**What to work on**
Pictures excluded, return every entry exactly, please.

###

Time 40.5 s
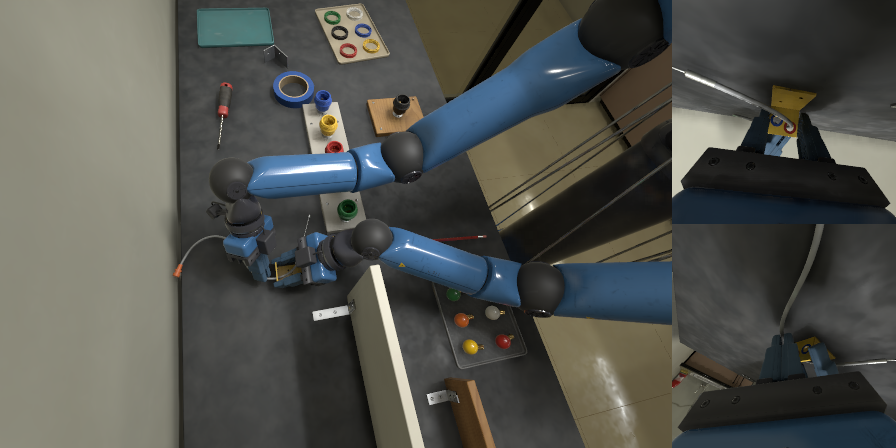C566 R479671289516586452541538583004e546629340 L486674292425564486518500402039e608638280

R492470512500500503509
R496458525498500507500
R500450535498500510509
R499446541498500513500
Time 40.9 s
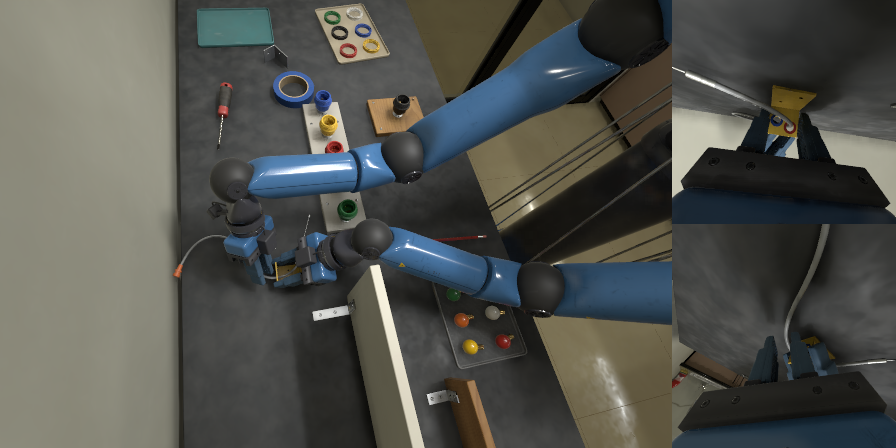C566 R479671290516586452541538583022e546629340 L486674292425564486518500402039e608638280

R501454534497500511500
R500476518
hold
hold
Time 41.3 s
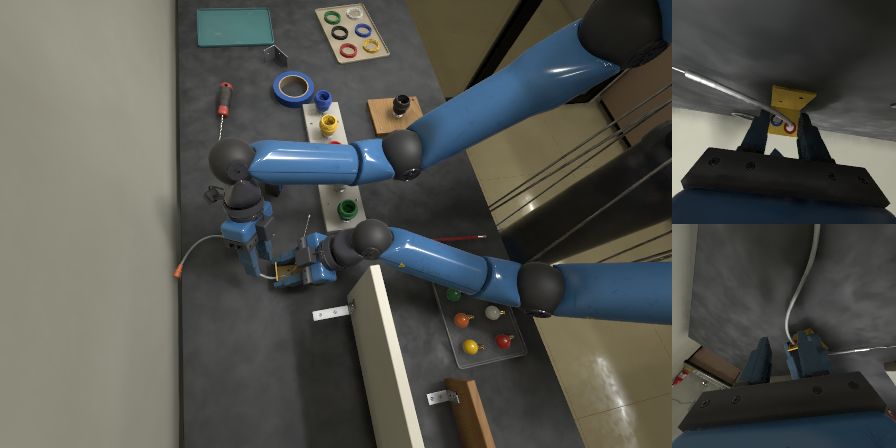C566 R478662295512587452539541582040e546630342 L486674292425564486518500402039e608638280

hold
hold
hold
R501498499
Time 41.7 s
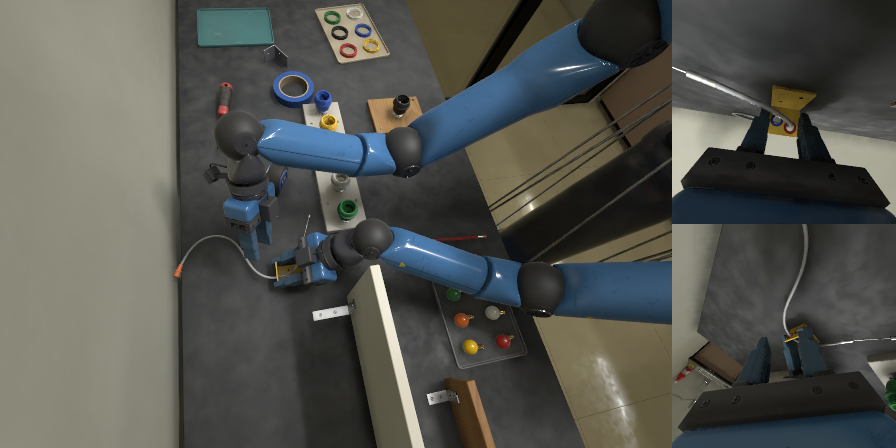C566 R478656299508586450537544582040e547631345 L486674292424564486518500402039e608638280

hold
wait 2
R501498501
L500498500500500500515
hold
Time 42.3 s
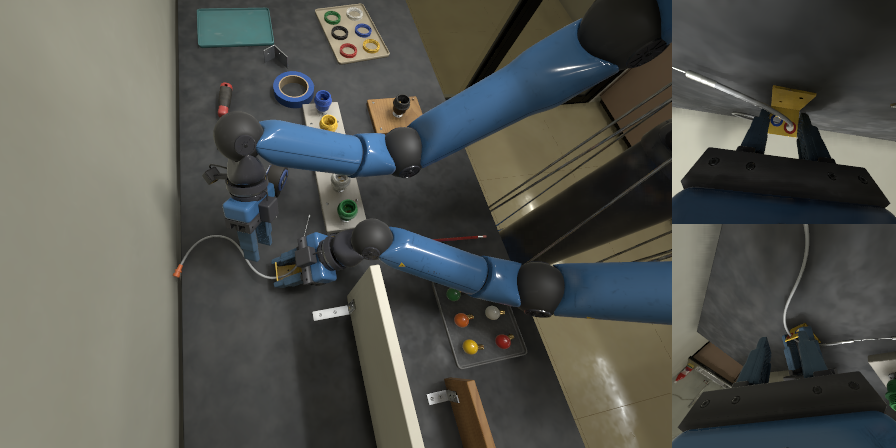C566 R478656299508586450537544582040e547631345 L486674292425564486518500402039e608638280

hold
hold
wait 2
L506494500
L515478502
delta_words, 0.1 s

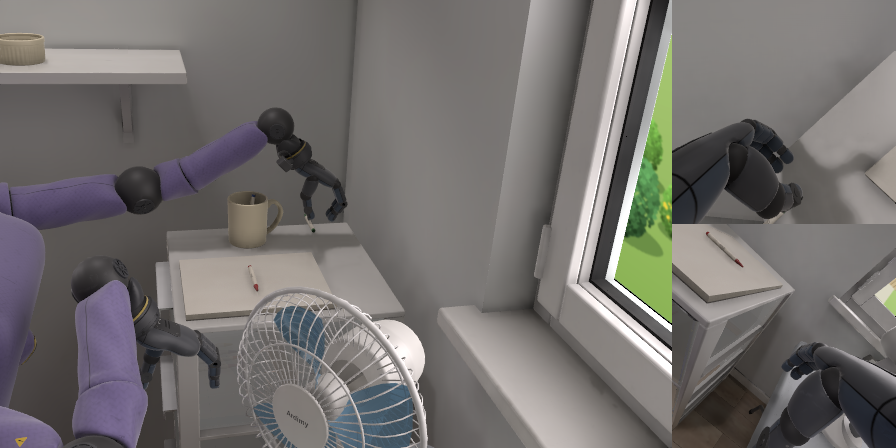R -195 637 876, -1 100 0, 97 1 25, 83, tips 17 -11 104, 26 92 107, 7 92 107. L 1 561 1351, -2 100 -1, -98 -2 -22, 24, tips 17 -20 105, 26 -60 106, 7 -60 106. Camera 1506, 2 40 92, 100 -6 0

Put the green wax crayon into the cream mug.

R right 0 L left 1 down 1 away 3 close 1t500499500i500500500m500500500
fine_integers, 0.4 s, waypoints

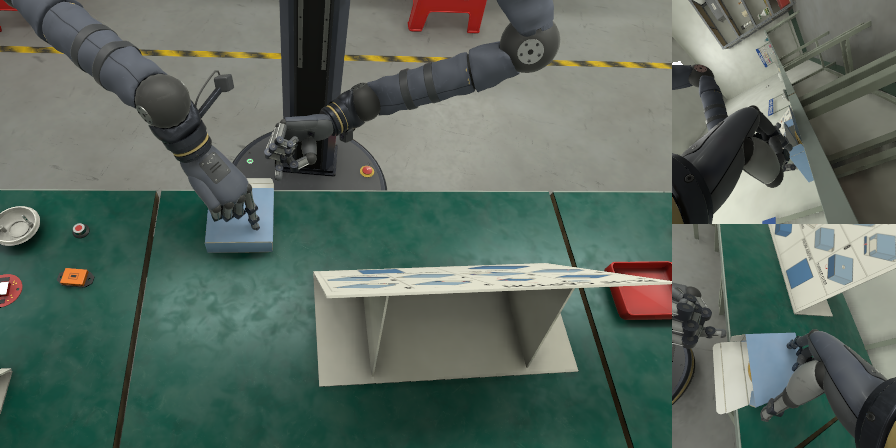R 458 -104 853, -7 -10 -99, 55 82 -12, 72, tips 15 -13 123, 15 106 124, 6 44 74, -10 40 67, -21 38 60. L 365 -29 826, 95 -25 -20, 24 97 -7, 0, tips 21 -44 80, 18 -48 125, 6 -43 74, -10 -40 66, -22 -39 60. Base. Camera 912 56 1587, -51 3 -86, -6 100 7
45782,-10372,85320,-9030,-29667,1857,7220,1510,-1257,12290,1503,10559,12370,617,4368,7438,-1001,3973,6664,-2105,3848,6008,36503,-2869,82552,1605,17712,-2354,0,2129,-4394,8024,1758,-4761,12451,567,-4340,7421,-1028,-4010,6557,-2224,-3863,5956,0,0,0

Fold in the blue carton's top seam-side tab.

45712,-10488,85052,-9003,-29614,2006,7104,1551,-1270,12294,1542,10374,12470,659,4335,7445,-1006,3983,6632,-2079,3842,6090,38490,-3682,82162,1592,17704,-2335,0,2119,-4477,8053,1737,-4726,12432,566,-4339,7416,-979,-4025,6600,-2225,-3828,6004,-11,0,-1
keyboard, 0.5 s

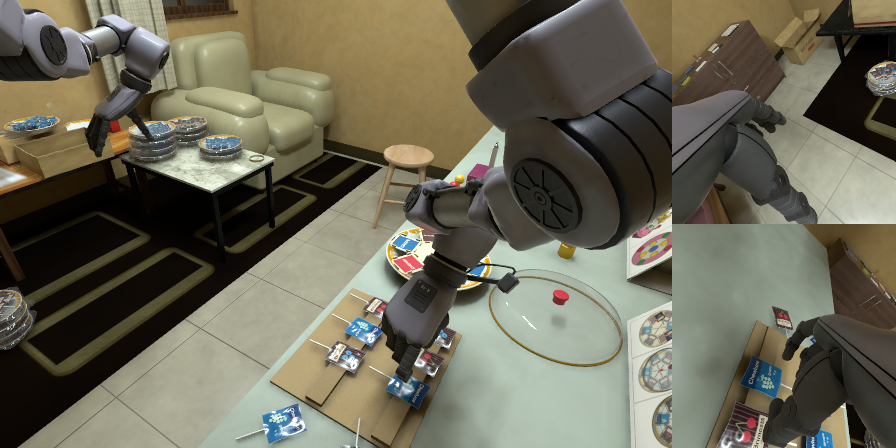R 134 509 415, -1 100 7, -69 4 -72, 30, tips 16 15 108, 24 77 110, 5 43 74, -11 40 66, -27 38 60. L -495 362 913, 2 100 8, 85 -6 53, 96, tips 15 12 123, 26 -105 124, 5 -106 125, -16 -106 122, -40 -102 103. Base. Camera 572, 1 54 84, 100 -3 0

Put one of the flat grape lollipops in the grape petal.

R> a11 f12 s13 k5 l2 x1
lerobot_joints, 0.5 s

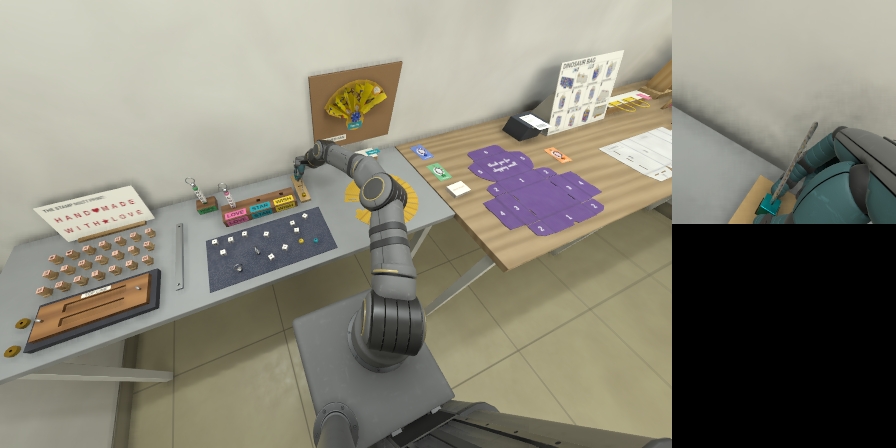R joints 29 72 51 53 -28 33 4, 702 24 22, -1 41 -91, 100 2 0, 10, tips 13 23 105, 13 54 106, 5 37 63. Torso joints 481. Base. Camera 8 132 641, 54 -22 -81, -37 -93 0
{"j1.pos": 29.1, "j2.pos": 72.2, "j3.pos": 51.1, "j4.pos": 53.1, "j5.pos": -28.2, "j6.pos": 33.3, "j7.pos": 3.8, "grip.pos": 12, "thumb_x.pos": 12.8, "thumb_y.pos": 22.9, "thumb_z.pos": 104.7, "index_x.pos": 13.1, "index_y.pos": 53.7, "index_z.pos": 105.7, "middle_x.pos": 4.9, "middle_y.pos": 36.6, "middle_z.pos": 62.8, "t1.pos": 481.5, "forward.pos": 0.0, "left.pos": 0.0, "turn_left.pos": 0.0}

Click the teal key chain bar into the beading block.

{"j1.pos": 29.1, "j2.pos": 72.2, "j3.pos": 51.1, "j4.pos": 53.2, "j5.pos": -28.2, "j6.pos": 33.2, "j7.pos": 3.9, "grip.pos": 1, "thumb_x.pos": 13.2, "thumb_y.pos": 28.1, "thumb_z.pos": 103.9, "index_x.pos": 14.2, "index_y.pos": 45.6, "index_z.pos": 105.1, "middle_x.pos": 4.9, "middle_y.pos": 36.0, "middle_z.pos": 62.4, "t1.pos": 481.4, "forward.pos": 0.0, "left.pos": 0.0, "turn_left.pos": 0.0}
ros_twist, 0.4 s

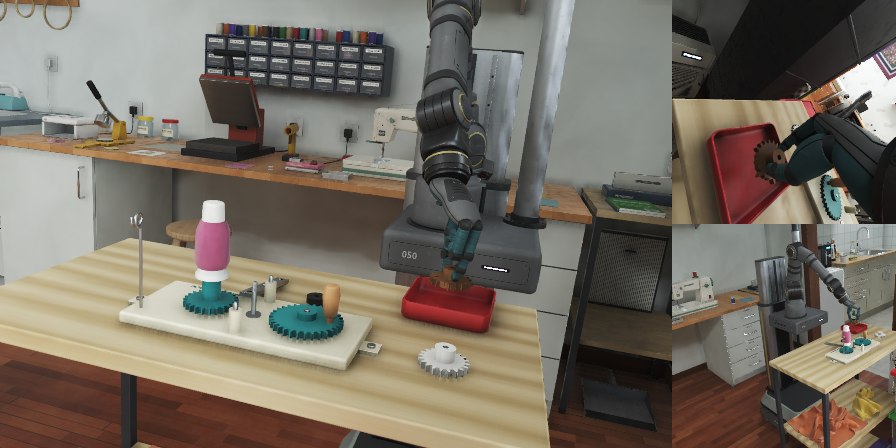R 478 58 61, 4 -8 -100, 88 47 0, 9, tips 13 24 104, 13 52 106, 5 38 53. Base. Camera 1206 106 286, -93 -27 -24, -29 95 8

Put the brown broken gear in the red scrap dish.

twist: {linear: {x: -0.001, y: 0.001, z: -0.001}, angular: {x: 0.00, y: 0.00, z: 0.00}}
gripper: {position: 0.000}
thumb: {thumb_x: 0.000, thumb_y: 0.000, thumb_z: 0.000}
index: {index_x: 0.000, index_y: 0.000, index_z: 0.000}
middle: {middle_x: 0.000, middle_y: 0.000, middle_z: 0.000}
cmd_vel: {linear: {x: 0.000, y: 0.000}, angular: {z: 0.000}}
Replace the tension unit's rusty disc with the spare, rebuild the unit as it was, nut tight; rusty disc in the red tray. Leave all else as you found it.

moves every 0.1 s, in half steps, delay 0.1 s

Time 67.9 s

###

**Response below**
Time 40.5 s
C566 R479671289516586452541538583004e546629340 L486674292425564486518500402039e608638280

R492470512500500503509
R496458525498500507500
R500450535498500510509
R499446541498500513500
Time 40.9 s
C566 R479671290516586452541538583022e546629340 L486674292425564486518500402039e608638280

R501454534497500511500
R500476518
hold
hold
Time 41.3 s
C566 R478662295512587452539541582040e546630342 L486674292425564486518500402039e608638280

hold
hold
hold
R501498499
Time 41.7 s
C566 R478656299508586450537544582040e547631345 L486674292424564486518500402039e608638280

hold
wait 2
R501498501
L500498500500500500515
hold
Time 42.3 s
C566 R478656299508586450537544582040e547631345 L486674292425564486518500402039e608638280

hold
hold
wait 2
L506494500
L515478502
delta_words, 0.1 s

R -195 637 876, -1 100 0, 97 1 25, 83, tips 17 -11 104, 26 92 107, 7 92 107. L 1 561 1351, -2 100 -1, -98 -2 -22, 24, tips 17 -20 105, 26 -60 106, 7 -60 106. Camera 1506, 2 40 92, 100 -6 0

Put the green wax crayon into the cream mug.

R right 0 L left 1 down 1 away 3 close 1t500499500i500500500m500500500
fine_integers, 0.4 s, waypoints

R 458 -104 853, -7 -10 -99, 55 82 -12, 72, tips 15 -13 123, 15 106 124, 6 44 74, -10 40 67, -21 38 60. L 365 -29 826, 95 -25 -20, 24 97 -7, 0, tips 21 -44 80, 18 -48 125, 6 -43 74, -10 -40 66, -22 -39 60. Base. Camera 912 56 1587, -51 3 -86, -6 100 7
45782,-10372,85320,-9030,-29667,1857,7220,1510,-1257,12290,1503,10559,12370,617,4368,7438,-1001,3973,6664,-2105,3848,6008,36503,-2869,82552,1605,17712,-2354,0,2129,-4394,8024,1758,-4761,12451,567,-4340,7421,-1028,-4010,6557,-2224,-3863,5956,0,0,0

Fold in the blue carton's top seam-side tab.

45712,-10488,85052,-9003,-29614,2006,7104,1551,-1270,12294,1542,10374,12470,659,4335,7445,-1006,3983,6632,-2079,3842,6090,38490,-3682,82162,1592,17704,-2335,0,2119,-4477,8053,1737,-4726,12432,566,-4339,7416,-979,-4025,6600,-2225,-3828,6004,-11,0,-1
keyboard, 0.5 s

R 134 509 415, -1 100 7, -69 4 -72, 30, tips 16 15 108, 24 77 110, 5 43 74, -11 40 66, -27 38 60. L -495 362 913, 2 100 8, 85 -6 53, 96, tips 15 12 123, 26 -105 124, 5 -106 125, -16 -106 122, -40 -102 103. Base. Camera 572, 1 54 84, 100 -3 0

Put one of the flat grape lollipops in the grape petal.

R> a11 f12 s13 k5 l2 x1
lerobot_joints, 0.5 s

R joints 29 72 51 53 -28 33 4, 702 24 22, -1 41 -91, 100 2 0, 10, tips 13 23 105, 13 54 106, 5 37 63. Torso joints 481. Base. Camera 8 132 641, 54 -22 -81, -37 -93 0
{"j1.pos": 29.1, "j2.pos": 72.2, "j3.pos": 51.1, "j4.pos": 53.1, "j5.pos": -28.2, "j6.pos": 33.3, "j7.pos": 3.8, "grip.pos": 12, "thumb_x.pos": 12.8, "thumb_y.pos": 22.9, "thumb_z.pos": 104.7, "index_x.pos": 13.1, "index_y.pos": 53.7, "index_z.pos": 105.7, "middle_x.pos": 4.9, "middle_y.pos": 36.6, "middle_z.pos": 62.8, "t1.pos": 481.5, "forward.pos": 0.0, "left.pos": 0.0, "turn_left.pos": 0.0}

Click the teal key chain bar into the beading block.

{"j1.pos": 29.1, "j2.pos": 72.2, "j3.pos": 51.1, "j4.pos": 53.2, "j5.pos": -28.2, "j6.pos": 33.2, "j7.pos": 3.9, "grip.pos": 1, "thumb_x.pos": 13.2, "thumb_y.pos": 28.1, "thumb_z.pos": 103.9, "index_x.pos": 14.2, "index_y.pos": 45.6, "index_z.pos": 105.1, "middle_x.pos": 4.9, "middle_y.pos": 36.0, "middle_z.pos": 62.4, "t1.pos": 481.4, "forward.pos": 0.0, "left.pos": 0.0, "turn_left.pos": 0.0}
ros_twist, 0.4 s

R 478 58 61, 4 -8 -100, 88 47 0, 9, tips 13 24 104, 13 52 106, 5 38 53. Base. Camera 1206 106 286, -93 -27 -24, -29 95 8

Put the brown broken gear in the red scrap dish.

twist: {linear: {x: -0.001, y: 0.001, z: -0.001}, angular: {x: 0.00, y: 0.00, z: 0.00}}
gripper: {position: 0.000}
thumb: {thumb_x: 0.000, thumb_y: 0.000, thumb_z: 0.000}
index: {index_x: 0.000, index_y: 0.000, index_z: 0.000}
middle: {middle_x: 0.000, middle_y: 0.000, middle_z: 0.000}
cmd_vel: {linear: {x: 0.000, y: 0.000}, angular: {z: 0.000}}
Replace the tension unit's rusty disc with the spare, rebuild the unit as it was, nut tight; rusty disc in the red tray. Leave all else as you found it.

moves every 0.1 s, in half steps, delay 0.1 s

Time 67.9 s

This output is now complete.